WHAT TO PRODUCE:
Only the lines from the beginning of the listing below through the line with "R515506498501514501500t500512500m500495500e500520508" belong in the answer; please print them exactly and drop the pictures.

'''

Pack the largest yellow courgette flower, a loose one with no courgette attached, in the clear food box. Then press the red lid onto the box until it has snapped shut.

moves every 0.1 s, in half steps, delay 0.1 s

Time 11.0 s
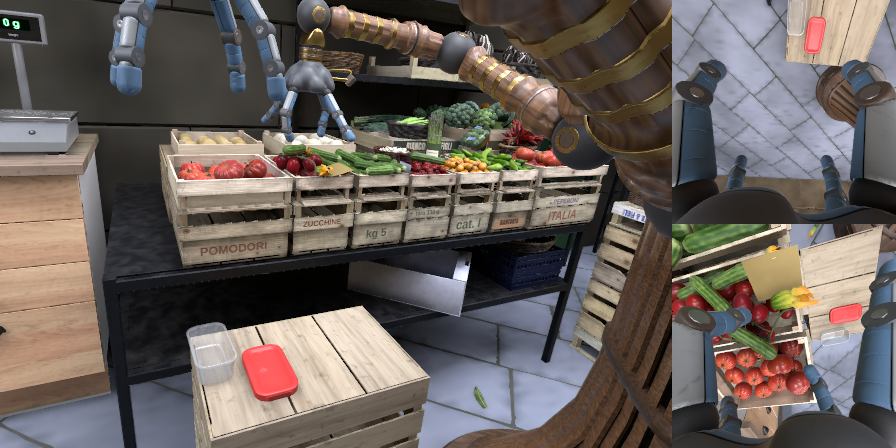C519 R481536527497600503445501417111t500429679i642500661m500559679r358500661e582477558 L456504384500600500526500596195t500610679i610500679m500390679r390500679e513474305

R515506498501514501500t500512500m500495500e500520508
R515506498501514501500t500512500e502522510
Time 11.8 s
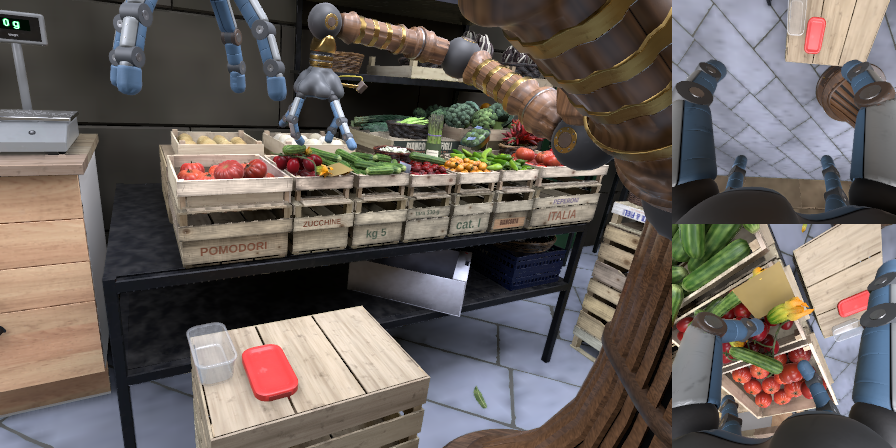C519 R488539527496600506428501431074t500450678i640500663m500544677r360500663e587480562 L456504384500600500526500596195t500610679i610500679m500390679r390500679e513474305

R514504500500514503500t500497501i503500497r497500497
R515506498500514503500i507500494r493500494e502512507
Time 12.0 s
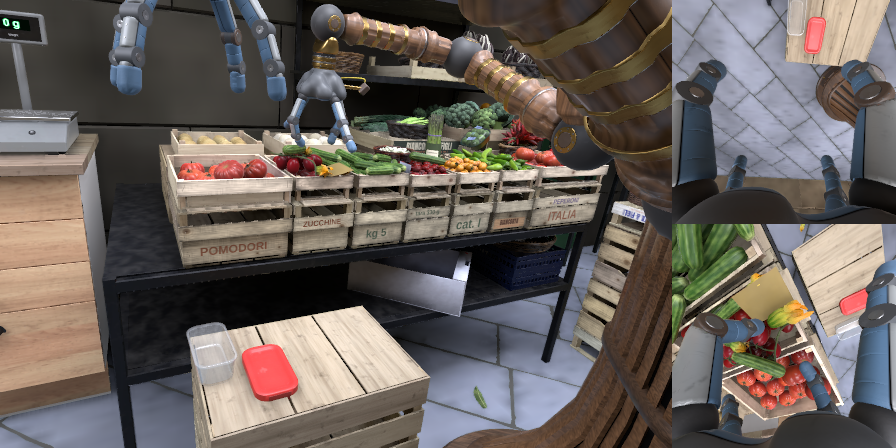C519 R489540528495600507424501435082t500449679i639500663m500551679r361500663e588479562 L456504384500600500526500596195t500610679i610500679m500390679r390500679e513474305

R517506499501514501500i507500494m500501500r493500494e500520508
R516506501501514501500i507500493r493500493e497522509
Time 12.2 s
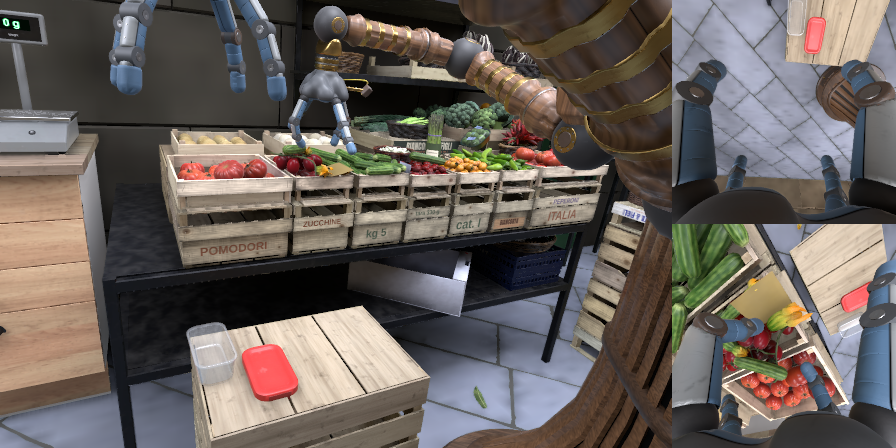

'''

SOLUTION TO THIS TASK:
Pack the largest yellow courgette flower, a loose one with no courgette attached, in the clear food box. Then press the red lid onto the box until it has snapped shut.

moves every 0.1 s, in half steps, delay 0.1 s

Time 11.0 s
C519 R481536527497600503445501417111t500429679i642500661m500559679r358500661e582477558 L456504384500600500526500596195t500610679i610500679m500390679r390500679e513474305

R515506498501514501500t500512500m500495500e500520508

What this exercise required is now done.